TORONTO, March 26, 2026 /CNW/ - The Ontario Nurses' Association (ONA) welcomes the $1.1 billion investment in home care that was announced in the Ford Conservatives' provincial budget today but is demanding accountability for the critical underfunding across health-care sectors and post-secondary education, and the continued drive towards private health care.
Over the last eight years, the Ford Conservatives have made a concerted effort to underfund public health care and expand and funnel taxpayer dollars to private, for-profit providers and facilities. Coupled with nearly $1.5 billion in cuts to post-secondary education which will have major impacts on nursing students, this is a threat to Ontarians' access to public health care.

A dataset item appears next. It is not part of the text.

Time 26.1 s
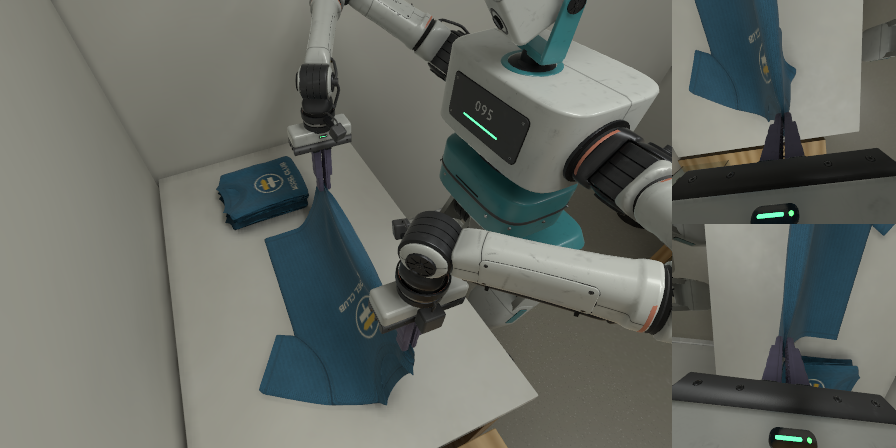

"Ontarians need accountability for their hard-earned taxpayer dollars. They want this money to go to high-quality, timely front-line care, and the workers who provide it," says ONA Provincial President Erin Ariss, RN. "Every day we are seeing more and more cuts to front-line nursing and health-care positions because of this government's chronic underfunding and employers that are cutting corners on patient care to save money."
Nurses and health-care professionals are working against the odds to provide high-quality, timely care across the province, and in every sector of health care. They are often working with less staff, fewer resources, and increasingly complex care needs. The provincial government has done little to address working conditions that will help retain staff and has once again failed to fund safe staffing ratios or other recruitment and retention measures in this year's budget.
"Instead of funding capital projects, or the expansion of private health-care, the Ford Conservatives must ensure mandatory safe staffing levels and adequately funded public health care," states Ariss.
"It's time for the Ford government to stop their dangerous push towards private health care. Nurses and health-care professionals know the real solution: Ontarians need accountability and a public health-care system with guaranteed safe staffing levels – not more buildings and unstaffed beds. We demand nothing less."
ONA is the union representing 68,000 health-care professionals, along with 18,000 nursing student affiliates, who provide care in hospitals, long-term care facilities, public health, community settings, clinics, and industry.